From 1803 to 1810, Shahgarh, along with the rest of the pargana, was leased to Raja Har Chand Singh. However, the settlement of 1810 resulted in the estate being resumed by the authorities. At that time, Shahgarh comprised only 40 villages and had been reduced to roughly half its former size. In 1846, it once again came under the control of the Amethi taluqdars through the general lease granted by Maharaja Man Singh. Balwant Singh, the proprietor of the estate, strongly opposed this arrangement. In response, Raja Madho Singh had him arrested and confined in order to suppress his resistance.
In this sorry plight he remained at the time of William Henry Sleeman's tour. "Madhoparshad of Amethi," writes the Resident, "has lately seized upon the estate of Shahgarh, worth twenty-thousand rupees a year, which had been cut off from the Amethi estate, and enjoyed by a collateral branch of the family for several generations. He holds the proprietor Balwant Singh in prison in irons, and would soon make away with him were the Oudh Government to think it worth while to enquire after him."

The Resident's interest in the fortunes of Balwant Singh extended beyond this brief intervention. After returning to Lucknow, he presented the matter before the Darbar and, following some delay, eventually secured both Balwant Singh's release and the restoration of his estate. These events occurred at a critical moment, around the end of 1855. Had the decision been delayed by only a few months, Shahgarh would have been annexed along with Amethi and would likely have remained permanently incorporated within it.

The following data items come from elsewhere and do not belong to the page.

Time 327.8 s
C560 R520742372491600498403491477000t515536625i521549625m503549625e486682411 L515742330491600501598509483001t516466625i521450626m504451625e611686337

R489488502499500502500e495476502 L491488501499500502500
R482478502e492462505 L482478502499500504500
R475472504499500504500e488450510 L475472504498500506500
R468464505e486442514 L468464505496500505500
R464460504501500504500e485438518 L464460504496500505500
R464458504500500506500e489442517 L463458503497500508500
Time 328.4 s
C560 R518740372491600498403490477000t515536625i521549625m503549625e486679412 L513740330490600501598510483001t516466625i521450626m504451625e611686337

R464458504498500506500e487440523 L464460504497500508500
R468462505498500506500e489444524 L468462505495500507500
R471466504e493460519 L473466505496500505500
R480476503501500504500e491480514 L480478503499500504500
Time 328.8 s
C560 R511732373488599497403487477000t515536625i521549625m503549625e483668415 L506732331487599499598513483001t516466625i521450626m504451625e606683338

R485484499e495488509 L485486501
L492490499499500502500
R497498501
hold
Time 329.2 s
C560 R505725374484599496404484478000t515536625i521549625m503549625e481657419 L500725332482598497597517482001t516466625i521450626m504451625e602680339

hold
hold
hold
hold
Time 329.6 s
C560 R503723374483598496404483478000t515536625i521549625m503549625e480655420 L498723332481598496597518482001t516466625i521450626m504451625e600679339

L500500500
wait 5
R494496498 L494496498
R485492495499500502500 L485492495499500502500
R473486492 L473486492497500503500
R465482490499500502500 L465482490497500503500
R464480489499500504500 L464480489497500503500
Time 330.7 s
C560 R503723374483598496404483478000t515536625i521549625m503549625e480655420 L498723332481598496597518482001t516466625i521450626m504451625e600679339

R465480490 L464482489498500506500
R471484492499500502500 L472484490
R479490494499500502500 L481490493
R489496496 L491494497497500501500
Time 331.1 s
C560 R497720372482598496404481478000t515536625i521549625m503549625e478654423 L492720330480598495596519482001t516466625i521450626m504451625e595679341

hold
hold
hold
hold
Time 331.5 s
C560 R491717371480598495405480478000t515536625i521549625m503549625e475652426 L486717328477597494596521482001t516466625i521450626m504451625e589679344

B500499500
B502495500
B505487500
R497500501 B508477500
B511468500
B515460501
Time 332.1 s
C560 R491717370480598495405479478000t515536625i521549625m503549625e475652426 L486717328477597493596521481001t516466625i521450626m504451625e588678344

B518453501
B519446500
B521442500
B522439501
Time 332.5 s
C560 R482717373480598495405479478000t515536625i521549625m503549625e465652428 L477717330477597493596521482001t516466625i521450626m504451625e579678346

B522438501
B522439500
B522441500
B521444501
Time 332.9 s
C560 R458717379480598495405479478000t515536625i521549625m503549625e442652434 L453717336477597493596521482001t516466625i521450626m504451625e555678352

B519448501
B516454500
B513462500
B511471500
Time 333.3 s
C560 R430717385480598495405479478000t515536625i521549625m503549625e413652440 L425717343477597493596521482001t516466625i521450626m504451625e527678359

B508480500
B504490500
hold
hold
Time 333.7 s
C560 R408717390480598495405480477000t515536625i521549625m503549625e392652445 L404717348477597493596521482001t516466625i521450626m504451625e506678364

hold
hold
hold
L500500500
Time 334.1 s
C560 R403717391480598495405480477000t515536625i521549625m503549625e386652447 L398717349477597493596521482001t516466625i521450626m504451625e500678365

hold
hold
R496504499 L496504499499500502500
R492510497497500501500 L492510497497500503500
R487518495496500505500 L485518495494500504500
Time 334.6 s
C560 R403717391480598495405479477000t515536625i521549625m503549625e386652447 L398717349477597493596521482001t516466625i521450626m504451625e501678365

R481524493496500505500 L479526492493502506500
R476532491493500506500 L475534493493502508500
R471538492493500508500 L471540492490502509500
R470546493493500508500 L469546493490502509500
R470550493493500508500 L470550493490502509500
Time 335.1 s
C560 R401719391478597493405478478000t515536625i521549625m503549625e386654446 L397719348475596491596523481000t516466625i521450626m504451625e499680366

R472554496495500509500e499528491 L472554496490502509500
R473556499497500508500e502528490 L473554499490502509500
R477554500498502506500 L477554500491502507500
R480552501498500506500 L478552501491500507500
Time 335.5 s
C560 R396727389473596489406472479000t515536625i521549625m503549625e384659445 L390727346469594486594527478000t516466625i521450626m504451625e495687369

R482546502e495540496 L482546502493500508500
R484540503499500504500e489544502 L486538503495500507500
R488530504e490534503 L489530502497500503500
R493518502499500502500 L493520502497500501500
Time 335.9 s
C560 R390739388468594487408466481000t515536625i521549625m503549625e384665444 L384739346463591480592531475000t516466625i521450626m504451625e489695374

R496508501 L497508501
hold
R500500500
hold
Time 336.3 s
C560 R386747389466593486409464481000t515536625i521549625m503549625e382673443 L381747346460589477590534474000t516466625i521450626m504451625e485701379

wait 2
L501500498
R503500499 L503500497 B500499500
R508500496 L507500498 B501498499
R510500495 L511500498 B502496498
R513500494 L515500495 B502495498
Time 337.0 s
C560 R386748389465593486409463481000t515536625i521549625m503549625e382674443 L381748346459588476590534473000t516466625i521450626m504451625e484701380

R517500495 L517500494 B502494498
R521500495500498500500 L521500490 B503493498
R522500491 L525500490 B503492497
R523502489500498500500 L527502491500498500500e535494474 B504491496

Babu Balwant Singh supported the British during the Indian Rebellion of 1857, motivated in part by personal and political interests. He was noted for the services he rendered to the British authorities during the uprising. As a result, he retained the estate he had recovered in 1855, and his rights over it were formally recognized and protected through a taluqdari sanad granted by the colonial government. Babu Balwant Singh was succeeded by his son Babu Bijay Bahadur Singh. At the turn of the 20th century, the Shahgarh estate consisted of 20 villages and 1 patti in pargana Amethi.

Following India's independence on August 15, 1947, the Shahgarh (Taluq) estate was integrated into the Dominion of India and later the Republic of India. Babu Shiv Pratap Singh was the last ruler of Shahgarh.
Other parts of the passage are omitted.